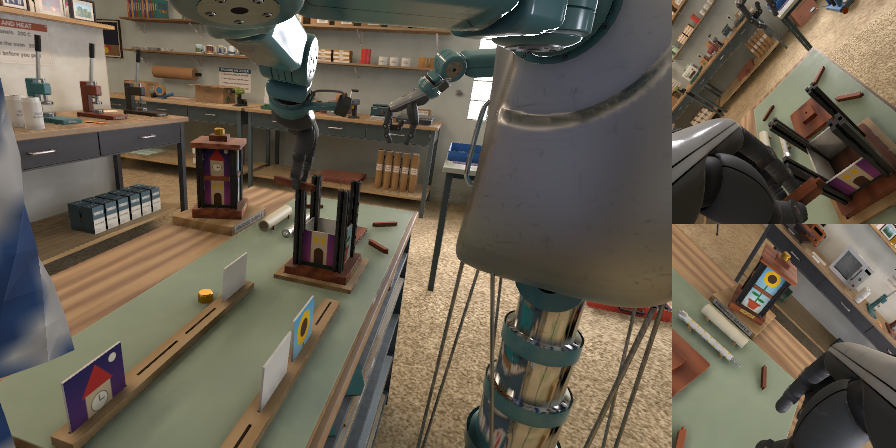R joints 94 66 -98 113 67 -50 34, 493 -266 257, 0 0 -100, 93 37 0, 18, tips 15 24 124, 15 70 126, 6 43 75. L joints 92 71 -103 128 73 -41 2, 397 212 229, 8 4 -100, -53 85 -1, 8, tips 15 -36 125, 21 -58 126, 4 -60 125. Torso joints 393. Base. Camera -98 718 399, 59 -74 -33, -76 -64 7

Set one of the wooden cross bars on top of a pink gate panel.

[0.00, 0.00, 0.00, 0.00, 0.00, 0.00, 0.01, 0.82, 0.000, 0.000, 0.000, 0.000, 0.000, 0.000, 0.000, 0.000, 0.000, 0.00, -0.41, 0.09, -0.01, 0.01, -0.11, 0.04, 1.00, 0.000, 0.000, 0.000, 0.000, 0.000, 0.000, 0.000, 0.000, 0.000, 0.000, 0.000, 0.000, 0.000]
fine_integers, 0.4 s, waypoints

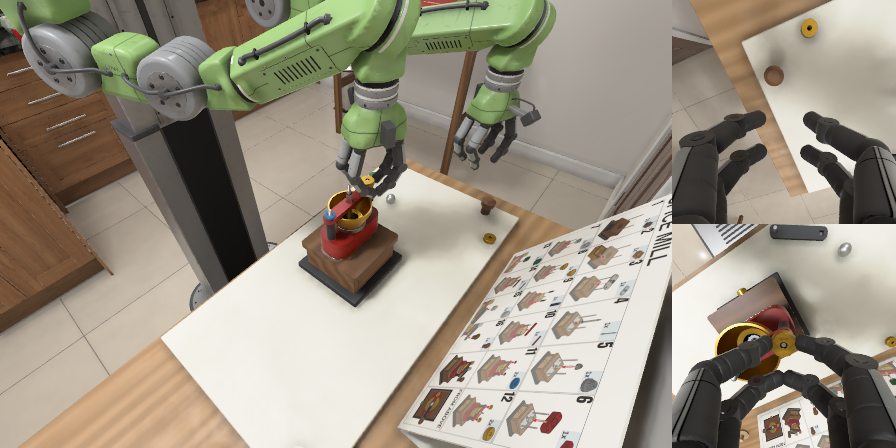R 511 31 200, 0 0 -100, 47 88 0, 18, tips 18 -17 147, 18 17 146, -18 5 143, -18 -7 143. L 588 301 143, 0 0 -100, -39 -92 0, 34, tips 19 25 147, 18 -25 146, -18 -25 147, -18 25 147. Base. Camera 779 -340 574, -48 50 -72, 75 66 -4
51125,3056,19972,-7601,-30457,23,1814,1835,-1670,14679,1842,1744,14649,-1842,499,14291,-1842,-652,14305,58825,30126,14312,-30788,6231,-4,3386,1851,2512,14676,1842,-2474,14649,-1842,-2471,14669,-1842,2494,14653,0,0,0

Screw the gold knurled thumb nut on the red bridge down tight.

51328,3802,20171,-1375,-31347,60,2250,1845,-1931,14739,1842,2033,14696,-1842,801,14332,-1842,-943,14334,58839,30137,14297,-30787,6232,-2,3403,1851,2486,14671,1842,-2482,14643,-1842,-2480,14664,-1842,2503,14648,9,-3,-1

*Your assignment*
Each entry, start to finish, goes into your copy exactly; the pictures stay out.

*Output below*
R joints 94 66 -98 113 67 -50 34, 493 -266 257, 0 0 -100, 93 37 0, 18, tips 15 24 124, 15 70 126, 6 43 75. L joints 92 71 -103 128 73 -41 2, 397 212 229, 8 4 -100, -53 85 -1, 8, tips 15 -36 125, 21 -58 126, 4 -60 125. Torso joints 393. Base. Camera -98 718 399, 59 -74 -33, -76 -64 7

Set one of the wooden cross bars on top of a pink gate panel.

[0.00, 0.00, 0.00, 0.00, 0.00, 0.00, 0.01, 0.82, 0.000, 0.000, 0.000, 0.000, 0.000, 0.000, 0.000, 0.000, 0.000, 0.00, -0.41, 0.09, -0.01, 0.01, -0.11, 0.04, 1.00, 0.000, 0.000, 0.000, 0.000, 0.000, 0.000, 0.000, 0.000, 0.000, 0.000, 0.000, 0.000, 0.000]
fine_integers, 0.4 s, waypoints

R 511 31 200, 0 0 -100, 47 88 0, 18, tips 18 -17 147, 18 17 146, -18 5 143, -18 -7 143. L 588 301 143, 0 0 -100, -39 -92 0, 34, tips 19 25 147, 18 -25 146, -18 -25 147, -18 25 147. Base. Camera 779 -340 574, -48 50 -72, 75 66 -4
51125,3056,19972,-7601,-30457,23,1814,1835,-1670,14679,1842,1744,14649,-1842,499,14291,-1842,-652,14305,58825,30126,14312,-30788,6231,-4,3386,1851,2512,14676,1842,-2474,14649,-1842,-2471,14669,-1842,2494,14653,0,0,0

Screw the gold knurled thumb nut on the red bridge down tight.

51328,3802,20171,-1375,-31347,60,2250,1845,-1931,14739,1842,2033,14696,-1842,801,14332,-1842,-943,14334,58839,30137,14297,-30787,6232,-2,3403,1851,2486,14671,1842,-2482,14643,-1842,-2480,14664,-1842,2503,14648,9,-3,-1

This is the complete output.